Lessons on how to become innovative

Mark Briggs
By Deb Shaw
Editor, Suburban Publisher
If there was an overriding theme in the lessons taught by Mark Briggs at the SNA
Foundation’s first webinar of the New Year it was that, in order for innovation
to be practiced at any company, people need to stop planning and start doing.
To illustrate his point, Briggs described a friend who now works as Chief Tech Officer
at a local startup in the Seattle area but who had previously worked in a corporate
environment in which he managed hundreds. In his former corporate life, the friend
tells Briggs that he spent about 80% of his time planning and about 20% doing; in
sharp contrast, at the startup company where he now works, he spends only about
5% of his time planning and 95% doing. Marked difference. Old thinking/new thinking;
old normal/new normal; legacy company/startup company. There are lessons here folks.

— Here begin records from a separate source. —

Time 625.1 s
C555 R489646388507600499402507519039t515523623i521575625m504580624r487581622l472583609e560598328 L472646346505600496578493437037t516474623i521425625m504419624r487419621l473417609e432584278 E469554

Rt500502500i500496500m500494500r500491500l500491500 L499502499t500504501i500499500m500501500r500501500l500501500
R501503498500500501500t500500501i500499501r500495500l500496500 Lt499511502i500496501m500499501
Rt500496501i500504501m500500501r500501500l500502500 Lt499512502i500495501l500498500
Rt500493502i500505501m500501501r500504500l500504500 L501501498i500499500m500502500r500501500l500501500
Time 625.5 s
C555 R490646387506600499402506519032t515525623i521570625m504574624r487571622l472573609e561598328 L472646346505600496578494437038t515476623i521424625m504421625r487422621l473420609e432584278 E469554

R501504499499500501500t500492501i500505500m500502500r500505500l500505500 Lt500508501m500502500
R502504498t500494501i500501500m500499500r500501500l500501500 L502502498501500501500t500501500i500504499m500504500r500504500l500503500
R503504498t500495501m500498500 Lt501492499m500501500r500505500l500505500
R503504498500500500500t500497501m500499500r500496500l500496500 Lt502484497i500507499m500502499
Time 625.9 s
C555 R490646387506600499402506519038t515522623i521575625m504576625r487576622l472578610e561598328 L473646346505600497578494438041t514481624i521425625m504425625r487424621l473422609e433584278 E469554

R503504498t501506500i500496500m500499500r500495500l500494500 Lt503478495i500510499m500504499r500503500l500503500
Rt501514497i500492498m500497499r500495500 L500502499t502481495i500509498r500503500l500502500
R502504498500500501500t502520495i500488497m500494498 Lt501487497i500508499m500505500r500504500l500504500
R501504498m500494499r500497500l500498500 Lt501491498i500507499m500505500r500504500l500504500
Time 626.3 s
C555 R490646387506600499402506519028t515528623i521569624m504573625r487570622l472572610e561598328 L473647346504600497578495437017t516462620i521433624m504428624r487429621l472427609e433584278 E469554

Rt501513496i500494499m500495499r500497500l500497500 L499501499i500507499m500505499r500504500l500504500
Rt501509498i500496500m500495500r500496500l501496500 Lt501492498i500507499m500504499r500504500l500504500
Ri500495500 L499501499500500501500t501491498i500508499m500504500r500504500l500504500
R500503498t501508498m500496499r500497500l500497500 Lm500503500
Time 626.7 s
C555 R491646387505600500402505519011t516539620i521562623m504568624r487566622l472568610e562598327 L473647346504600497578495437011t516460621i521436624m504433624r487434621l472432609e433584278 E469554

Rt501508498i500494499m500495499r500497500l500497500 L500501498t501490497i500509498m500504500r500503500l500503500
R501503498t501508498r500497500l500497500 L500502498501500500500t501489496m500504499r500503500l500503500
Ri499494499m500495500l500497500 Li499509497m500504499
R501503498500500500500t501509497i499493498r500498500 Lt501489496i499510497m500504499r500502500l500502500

When Briggs took center stage in mid-January to lead the Innovation At Work: An
Introduction webinar, he attracted quite an audience — both in quantity and
diversity — which speaks volumes about the desire among suburban and community
media company staffers to further their practices and thinking when it comes to
breaking new ground at their legacy newspaper companies. Briggs’ webinar attracted
almost 140 registrants and virtually every job title was represented. Publishers,
editors, web managers, ad sales account execs and managers, audience development
supervisors, market research folks and more — you name it and that registration
list had it. Another testament to the appeal of this topic among local media types.